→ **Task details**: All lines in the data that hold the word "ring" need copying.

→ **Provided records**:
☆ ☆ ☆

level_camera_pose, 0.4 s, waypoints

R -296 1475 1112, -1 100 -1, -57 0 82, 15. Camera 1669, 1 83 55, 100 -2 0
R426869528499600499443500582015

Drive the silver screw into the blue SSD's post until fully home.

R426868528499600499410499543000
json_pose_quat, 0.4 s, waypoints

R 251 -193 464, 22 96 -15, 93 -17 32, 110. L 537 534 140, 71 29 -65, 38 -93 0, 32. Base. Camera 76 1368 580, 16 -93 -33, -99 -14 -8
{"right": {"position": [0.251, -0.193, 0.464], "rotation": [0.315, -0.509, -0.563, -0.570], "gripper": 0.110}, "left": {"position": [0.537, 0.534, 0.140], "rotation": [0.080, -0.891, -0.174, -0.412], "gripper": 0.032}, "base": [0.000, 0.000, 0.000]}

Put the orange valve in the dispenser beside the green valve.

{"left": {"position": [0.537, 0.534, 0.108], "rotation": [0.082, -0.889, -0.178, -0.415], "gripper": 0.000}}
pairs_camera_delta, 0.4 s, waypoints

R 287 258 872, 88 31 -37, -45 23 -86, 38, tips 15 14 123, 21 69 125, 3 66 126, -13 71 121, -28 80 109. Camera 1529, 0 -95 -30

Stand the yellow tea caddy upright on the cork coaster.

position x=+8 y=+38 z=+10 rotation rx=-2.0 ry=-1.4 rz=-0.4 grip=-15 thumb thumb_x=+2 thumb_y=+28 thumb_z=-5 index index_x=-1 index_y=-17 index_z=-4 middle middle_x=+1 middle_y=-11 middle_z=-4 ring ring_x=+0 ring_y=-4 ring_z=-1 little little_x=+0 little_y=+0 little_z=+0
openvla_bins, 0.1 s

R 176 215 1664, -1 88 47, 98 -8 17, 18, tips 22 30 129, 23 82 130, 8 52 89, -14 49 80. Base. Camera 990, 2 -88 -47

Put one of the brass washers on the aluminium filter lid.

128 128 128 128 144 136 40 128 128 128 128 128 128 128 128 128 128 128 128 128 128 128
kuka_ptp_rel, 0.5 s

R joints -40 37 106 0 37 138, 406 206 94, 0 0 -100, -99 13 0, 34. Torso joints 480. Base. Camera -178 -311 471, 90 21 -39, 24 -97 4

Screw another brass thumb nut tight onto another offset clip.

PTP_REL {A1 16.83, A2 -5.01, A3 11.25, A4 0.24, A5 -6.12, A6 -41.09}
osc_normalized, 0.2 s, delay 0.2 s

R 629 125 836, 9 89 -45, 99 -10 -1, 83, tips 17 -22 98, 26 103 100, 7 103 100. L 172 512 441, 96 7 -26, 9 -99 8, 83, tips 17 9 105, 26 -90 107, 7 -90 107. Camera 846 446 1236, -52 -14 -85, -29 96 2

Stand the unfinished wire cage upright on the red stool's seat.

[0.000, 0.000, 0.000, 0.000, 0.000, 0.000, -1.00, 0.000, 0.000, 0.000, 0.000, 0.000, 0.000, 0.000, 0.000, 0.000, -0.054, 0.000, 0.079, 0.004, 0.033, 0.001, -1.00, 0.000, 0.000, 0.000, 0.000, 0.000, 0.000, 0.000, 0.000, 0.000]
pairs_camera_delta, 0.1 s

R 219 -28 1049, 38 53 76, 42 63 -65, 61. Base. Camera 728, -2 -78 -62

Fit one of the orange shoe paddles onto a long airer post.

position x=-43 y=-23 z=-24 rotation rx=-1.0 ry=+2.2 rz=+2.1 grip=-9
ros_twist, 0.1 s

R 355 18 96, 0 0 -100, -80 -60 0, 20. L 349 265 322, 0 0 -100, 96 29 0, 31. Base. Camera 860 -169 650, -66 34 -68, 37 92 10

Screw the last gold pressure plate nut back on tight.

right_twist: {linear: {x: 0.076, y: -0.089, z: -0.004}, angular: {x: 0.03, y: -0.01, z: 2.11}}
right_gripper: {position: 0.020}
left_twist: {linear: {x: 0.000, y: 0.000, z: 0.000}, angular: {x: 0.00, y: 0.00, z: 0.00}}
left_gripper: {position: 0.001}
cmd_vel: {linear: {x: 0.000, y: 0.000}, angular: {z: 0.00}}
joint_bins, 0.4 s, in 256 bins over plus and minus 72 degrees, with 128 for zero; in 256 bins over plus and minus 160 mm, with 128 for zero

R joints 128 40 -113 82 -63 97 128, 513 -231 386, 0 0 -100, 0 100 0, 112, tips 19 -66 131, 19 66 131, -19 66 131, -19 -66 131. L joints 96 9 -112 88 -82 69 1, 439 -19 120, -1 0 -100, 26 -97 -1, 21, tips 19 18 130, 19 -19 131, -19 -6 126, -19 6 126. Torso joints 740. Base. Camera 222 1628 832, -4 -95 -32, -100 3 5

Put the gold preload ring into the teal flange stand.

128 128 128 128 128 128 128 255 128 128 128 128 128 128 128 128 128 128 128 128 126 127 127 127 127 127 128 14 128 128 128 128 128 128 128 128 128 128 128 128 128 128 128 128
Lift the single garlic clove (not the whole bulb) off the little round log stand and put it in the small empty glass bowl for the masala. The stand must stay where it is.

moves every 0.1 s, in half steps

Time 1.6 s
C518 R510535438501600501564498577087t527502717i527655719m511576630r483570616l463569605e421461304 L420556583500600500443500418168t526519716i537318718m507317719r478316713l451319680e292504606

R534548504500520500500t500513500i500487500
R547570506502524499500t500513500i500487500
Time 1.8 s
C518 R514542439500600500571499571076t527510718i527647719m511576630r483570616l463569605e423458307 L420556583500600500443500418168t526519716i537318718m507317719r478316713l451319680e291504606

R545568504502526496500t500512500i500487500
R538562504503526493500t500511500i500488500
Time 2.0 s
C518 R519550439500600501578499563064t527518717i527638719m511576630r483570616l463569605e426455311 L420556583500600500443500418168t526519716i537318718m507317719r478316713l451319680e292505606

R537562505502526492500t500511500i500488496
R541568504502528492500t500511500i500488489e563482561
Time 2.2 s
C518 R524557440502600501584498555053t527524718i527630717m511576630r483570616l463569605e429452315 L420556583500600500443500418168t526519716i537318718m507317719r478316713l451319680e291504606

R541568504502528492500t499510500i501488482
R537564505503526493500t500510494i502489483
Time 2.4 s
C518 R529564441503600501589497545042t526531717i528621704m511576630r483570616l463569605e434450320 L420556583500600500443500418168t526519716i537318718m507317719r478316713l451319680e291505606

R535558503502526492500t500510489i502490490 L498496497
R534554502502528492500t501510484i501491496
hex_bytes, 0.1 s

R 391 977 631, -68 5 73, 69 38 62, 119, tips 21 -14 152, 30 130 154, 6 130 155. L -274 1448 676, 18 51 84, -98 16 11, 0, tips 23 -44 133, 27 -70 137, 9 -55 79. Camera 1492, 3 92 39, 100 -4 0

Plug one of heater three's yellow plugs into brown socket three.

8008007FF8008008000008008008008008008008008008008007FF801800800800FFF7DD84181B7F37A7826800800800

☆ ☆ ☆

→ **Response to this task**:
position x=+8 y=+38 z=+10 rotation rx=-2.0 ry=-1.4 rz=-0.4 grip=-15 thumb thumb_x=+2 thumb_y=+28 thumb_z=-5 index index_x=-1 index_y=-17 index_z=-4 middle middle_x=+1 middle_y=-11 middle_z=-4 ring ring_x=+0 ring_y=-4 ring_z=-1 little little_x=+0 little_y=+0 little_z=+0
Put the gold preload ring into the teal flange stand.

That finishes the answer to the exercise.